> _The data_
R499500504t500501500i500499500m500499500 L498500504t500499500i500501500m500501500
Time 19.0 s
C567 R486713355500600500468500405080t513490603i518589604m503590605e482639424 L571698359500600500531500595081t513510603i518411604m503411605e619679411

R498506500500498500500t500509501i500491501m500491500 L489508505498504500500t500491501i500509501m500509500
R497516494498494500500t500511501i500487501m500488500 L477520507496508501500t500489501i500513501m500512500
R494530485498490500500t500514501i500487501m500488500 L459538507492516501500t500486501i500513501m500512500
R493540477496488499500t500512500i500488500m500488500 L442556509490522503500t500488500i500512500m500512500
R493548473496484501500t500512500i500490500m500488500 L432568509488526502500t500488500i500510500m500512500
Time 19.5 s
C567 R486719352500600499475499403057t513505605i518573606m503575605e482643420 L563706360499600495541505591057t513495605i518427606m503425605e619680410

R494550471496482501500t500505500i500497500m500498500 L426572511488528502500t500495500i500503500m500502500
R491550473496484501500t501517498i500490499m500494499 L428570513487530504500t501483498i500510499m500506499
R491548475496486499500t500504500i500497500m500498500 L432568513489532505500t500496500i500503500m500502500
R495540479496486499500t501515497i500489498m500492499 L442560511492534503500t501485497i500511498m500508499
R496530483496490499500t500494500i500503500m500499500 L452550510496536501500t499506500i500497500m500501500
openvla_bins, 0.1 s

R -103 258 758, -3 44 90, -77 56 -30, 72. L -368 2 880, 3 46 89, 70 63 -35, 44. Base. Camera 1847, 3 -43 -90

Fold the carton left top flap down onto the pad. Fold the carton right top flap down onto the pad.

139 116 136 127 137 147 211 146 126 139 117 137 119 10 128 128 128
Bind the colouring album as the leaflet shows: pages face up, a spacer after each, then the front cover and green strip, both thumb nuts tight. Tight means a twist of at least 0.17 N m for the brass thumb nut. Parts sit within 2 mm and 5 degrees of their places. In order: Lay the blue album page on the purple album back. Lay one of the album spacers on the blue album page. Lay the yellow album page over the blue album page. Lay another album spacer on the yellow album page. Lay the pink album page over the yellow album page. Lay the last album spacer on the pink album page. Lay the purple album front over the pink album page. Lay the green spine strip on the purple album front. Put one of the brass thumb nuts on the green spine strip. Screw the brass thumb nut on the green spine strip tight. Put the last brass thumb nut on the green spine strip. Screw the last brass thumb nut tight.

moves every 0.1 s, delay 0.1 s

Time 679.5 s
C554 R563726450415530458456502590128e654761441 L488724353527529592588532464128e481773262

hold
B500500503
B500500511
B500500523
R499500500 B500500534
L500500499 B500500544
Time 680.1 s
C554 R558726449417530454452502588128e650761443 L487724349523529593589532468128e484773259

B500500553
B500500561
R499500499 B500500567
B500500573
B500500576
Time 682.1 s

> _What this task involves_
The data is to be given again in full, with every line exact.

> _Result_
R499500504t500501500i500499500m500499500 L498500504t500499500i500501500m500501500
Time 19.0 s
C567 R486713355500600500468500405080t513490603i518589604m503590605e482639424 L571698359500600500531500595081t513510603i518411604m503411605e619679411

R498506500500498500500t500509501i500491501m500491500 L489508505498504500500t500491501i500509501m500509500
R497516494498494500500t500511501i500487501m500488500 L477520507496508501500t500489501i500513501m500512500
R494530485498490500500t500514501i500487501m500488500 L459538507492516501500t500486501i500513501m500512500
R493540477496488499500t500512500i500488500m500488500 L442556509490522503500t500488500i500512500m500512500
R493548473496484501500t500512500i500490500m500488500 L432568509488526502500t500488500i500510500m500512500
Time 19.5 s
C567 R486719352500600499475499403057t513505605i518573606m503575605e482643420 L563706360499600495541505591057t513495605i518427606m503425605e619680410

R494550471496482501500t500505500i500497500m500498500 L426572511488528502500t500495500i500503500m500502500
R491550473496484501500t501517498i500490499m500494499 L428570513487530504500t501483498i500510499m500506499
R491548475496486499500t500504500i500497500m500498500 L432568513489532505500t500496500i500503500m500502500
R495540479496486499500t501515497i500489498m500492499 L442560511492534503500t501485497i500511498m500508499
R496530483496490499500t500494500i500503500m500499500 L452550510496536501500t499506500i500497500m500501500
openvla_bins, 0.1 s

R -103 258 758, -3 44 90, -77 56 -30, 72. L -368 2 880, 3 46 89, 70 63 -35, 44. Base. Camera 1847, 3 -43 -90

Fold the carton left top flap down onto the pad. Fold the carton right top flap down onto the pad.

139 116 136 127 137 147 211 146 126 139 117 137 119 10 128 128 128
Bind the colouring album as the leaflet shows: pages face up, a spacer after each, then the front cover and green strip, both thumb nuts tight. Tight means a twist of at least 0.17 N m for the brass thumb nut. Parts sit within 2 mm and 5 degrees of their places. In order: Lay the blue album page on the purple album back. Lay one of the album spacers on the blue album page. Lay the yellow album page over the blue album page. Lay another album spacer on the yellow album page. Lay the pink album page over the yellow album page. Lay the last album spacer on the pink album page. Lay the purple album front over the pink album page. Lay the green spine strip on the purple album front. Put one of the brass thumb nuts on the green spine strip. Screw the brass thumb nut on the green spine strip tight. Put the last brass thumb nut on the green spine strip. Screw the last brass thumb nut tight.

moves every 0.1 s, delay 0.1 s

Time 679.5 s
C554 R563726450415530458456502590128e654761441 L488724353527529592588532464128e481773262

hold
B500500503
B500500511
B500500523
R499500500 B500500534
L500500499 B500500544
Time 680.1 s
C554 R558726449417530454452502588128e650761443 L487724349523529593589532468128e484773259

B500500553
B500500561
R499500499 B500500567
B500500573
B500500576
Time 682.1 s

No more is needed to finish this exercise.